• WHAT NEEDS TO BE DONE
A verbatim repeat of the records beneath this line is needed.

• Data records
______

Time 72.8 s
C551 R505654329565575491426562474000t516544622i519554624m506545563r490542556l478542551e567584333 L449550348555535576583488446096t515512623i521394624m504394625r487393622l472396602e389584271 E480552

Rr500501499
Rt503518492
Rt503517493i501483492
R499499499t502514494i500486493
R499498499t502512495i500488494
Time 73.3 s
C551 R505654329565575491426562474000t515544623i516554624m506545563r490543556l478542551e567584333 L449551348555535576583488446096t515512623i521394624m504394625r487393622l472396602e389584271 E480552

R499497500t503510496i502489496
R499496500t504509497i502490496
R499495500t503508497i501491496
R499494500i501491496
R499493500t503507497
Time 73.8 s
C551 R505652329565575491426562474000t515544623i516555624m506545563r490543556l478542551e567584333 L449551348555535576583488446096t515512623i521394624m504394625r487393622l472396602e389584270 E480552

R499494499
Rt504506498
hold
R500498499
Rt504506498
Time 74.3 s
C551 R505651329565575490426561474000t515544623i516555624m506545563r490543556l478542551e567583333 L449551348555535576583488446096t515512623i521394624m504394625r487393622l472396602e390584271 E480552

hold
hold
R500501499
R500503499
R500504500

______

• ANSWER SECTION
Time 72.8 s
C551 R505654329565575491426562474000t516544622i519554624m506545563r490542556l478542551e567584333 L449550348555535576583488446096t515512623i521394624m504394625r487393622l472396602e389584271 E480552

Rr500501499
Rt503518492
Rt503517493i501483492
R499499499t502514494i500486493
R499498499t502512495i500488494
Time 73.3 s
C551 R505654329565575491426562474000t515544623i516554624m506545563r490543556l478542551e567584333 L449551348555535576583488446096t515512623i521394624m504394625r487393622l472396602e389584271 E480552

R499497500t503510496i502489496
R499496500t504509497i502490496
R499495500t503508497i501491496
R499494500i501491496
R499493500t503507497
Time 73.8 s
C551 R505652329565575491426562474000t515544623i516555624m506545563r490543556l478542551e567584333 L449551348555535576583488446096t515512623i521394624m504394625r487393622l472396602e389584270 E480552

R499494499
Rt504506498
hold
R500498499
Rt504506498
Time 74.3 s
C551 R505651329565575490426561474000t515544623i516555624m506545563r490543556l478542551e567583333 L449551348555535576583488446096t515512623i521394624m504394625r487393622l472396602e390584271 E480552

hold
hold
R500501499
R500503499
R500504500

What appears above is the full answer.